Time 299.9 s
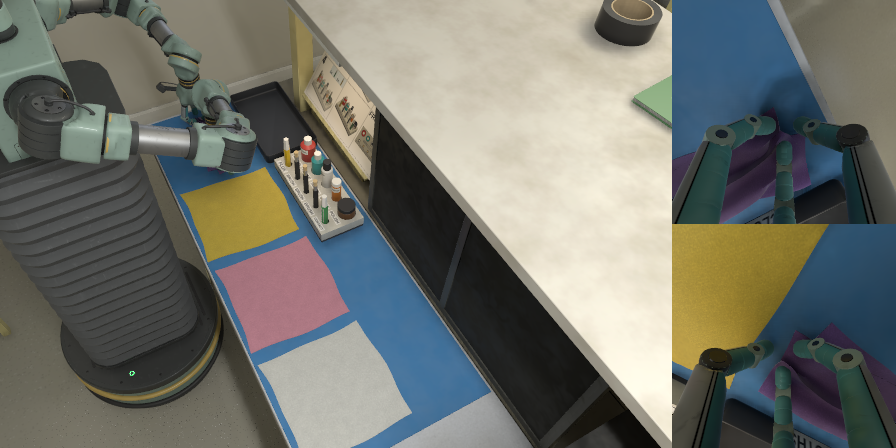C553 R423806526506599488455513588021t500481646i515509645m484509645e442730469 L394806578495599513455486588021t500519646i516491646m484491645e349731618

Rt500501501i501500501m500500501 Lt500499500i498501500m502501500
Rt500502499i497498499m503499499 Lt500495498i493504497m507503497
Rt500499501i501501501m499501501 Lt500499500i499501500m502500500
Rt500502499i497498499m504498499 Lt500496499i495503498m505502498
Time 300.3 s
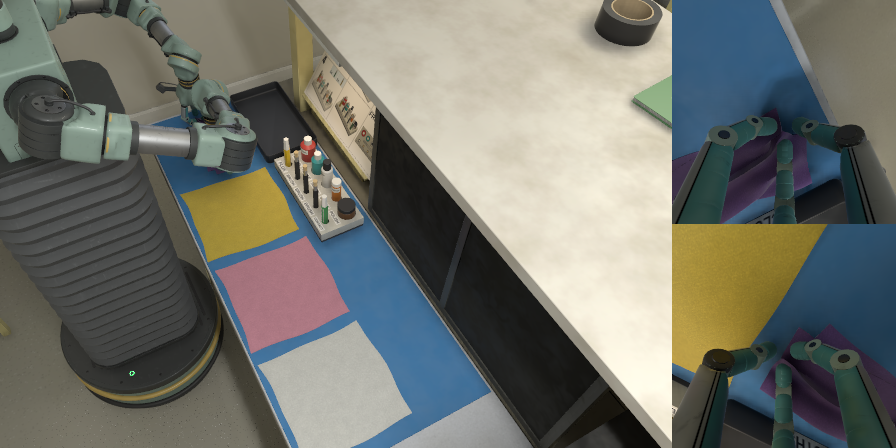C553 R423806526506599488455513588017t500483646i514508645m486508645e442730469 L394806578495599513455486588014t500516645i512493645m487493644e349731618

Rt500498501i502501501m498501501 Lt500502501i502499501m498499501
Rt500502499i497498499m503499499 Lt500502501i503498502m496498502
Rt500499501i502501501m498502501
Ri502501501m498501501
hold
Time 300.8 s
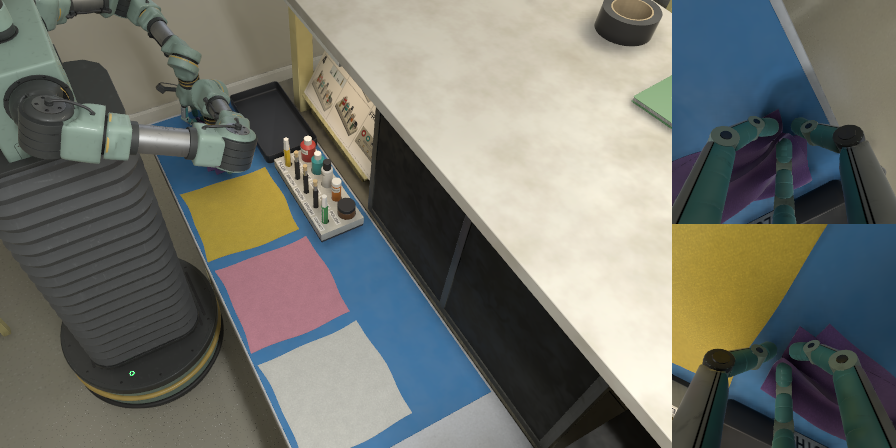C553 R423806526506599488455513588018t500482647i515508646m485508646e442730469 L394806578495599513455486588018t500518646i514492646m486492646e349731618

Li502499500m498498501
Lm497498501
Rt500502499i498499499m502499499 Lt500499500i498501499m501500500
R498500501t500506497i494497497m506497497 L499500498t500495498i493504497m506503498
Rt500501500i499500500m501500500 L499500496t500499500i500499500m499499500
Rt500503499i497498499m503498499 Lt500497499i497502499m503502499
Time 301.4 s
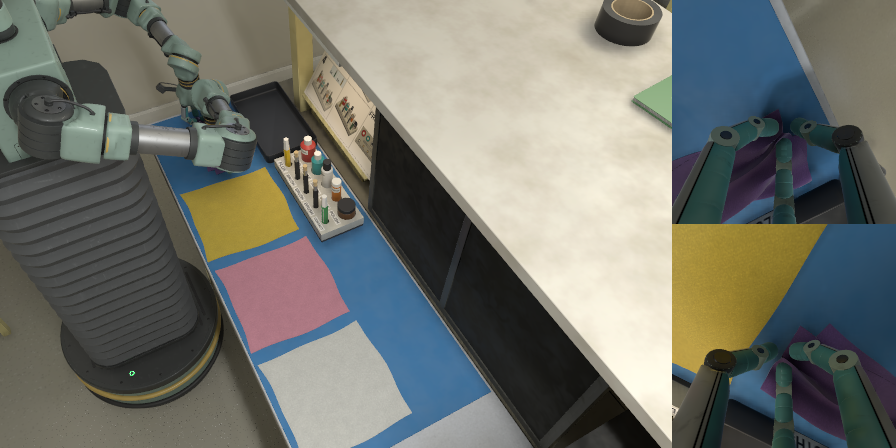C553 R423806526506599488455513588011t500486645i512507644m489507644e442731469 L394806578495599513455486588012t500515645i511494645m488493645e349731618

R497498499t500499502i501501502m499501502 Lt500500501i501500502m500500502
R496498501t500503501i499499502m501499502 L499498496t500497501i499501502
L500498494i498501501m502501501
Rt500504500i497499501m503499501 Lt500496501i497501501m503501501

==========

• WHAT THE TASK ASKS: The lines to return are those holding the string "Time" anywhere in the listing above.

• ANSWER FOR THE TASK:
Time 299.9 s
Time 300.3 s
Time 300.8 s
Time 301.4 s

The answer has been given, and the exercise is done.